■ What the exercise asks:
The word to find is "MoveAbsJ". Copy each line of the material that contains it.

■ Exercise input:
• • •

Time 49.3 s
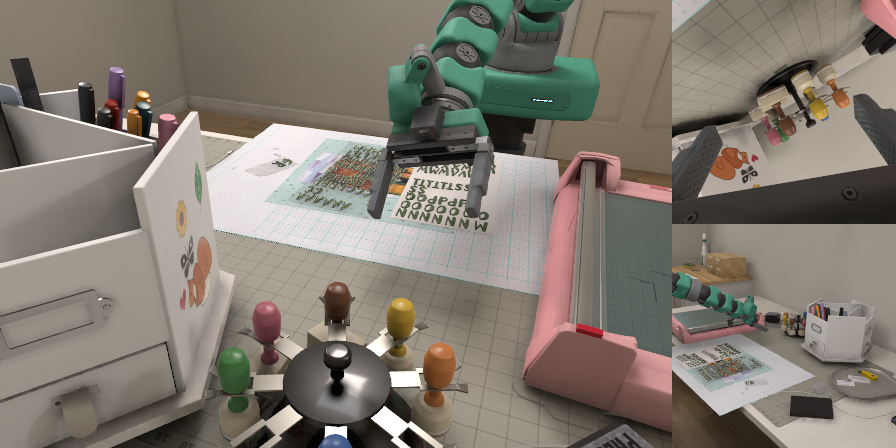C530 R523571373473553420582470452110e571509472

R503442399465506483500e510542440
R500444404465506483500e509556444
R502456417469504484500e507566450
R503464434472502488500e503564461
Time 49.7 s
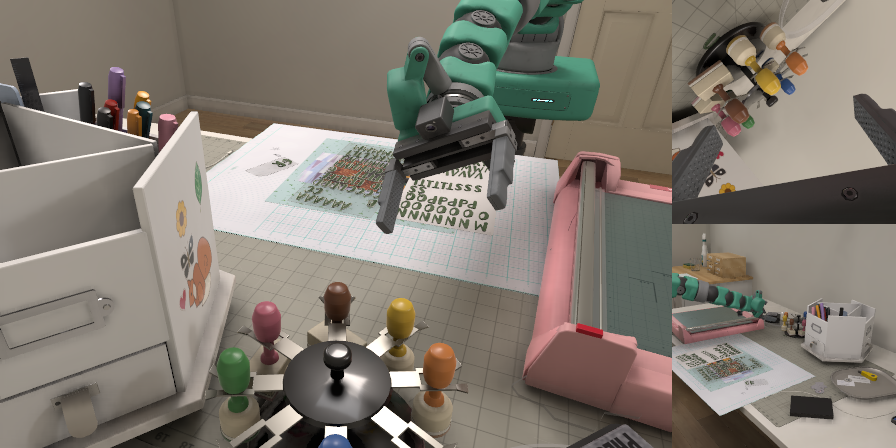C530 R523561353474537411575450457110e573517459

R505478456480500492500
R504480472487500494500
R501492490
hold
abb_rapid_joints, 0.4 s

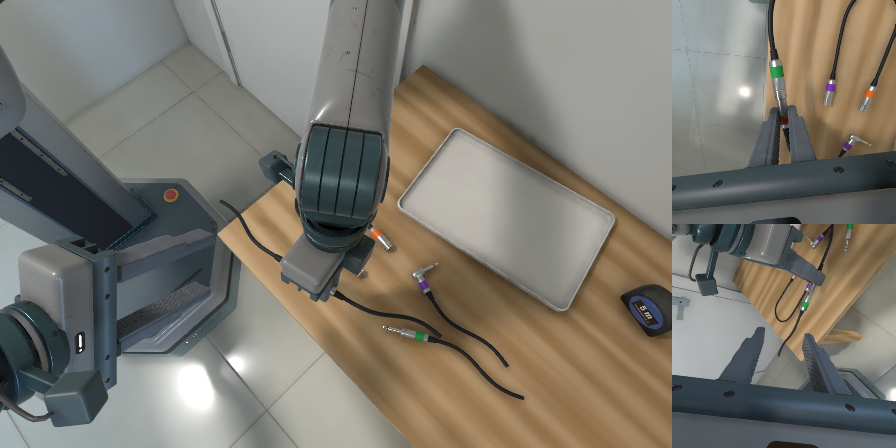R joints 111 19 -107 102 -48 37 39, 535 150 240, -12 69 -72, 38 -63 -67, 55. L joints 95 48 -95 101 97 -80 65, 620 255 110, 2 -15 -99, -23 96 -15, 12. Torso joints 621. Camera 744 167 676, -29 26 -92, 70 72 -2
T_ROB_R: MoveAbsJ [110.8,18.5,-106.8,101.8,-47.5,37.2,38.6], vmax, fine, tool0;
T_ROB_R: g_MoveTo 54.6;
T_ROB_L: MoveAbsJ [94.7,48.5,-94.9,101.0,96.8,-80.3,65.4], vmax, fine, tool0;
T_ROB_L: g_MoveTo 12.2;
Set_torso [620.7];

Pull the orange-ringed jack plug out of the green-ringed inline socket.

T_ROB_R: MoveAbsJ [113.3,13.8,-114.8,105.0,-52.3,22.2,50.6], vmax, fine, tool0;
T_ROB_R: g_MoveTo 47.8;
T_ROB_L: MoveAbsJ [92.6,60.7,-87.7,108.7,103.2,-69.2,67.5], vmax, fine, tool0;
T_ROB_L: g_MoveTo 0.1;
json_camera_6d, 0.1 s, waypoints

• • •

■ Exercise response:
T_ROB_R: MoveAbsJ [110.8,18.5,-106.8,101.8,-47.5,37.2,38.6], vmax, fine, tool0;
T_ROB_L: MoveAbsJ [94.7,48.5,-94.9,101.0,96.8,-80.3,65.4], vmax, fine, tool0;
T_ROB_R: MoveAbsJ [113.3,13.8,-114.8,105.0,-52.3,22.2,50.6], vmax, fine, tool0;
T_ROB_L: MoveAbsJ [92.6,60.7,-87.7,108.7,103.2,-69.2,67.5], vmax, fine, tool0;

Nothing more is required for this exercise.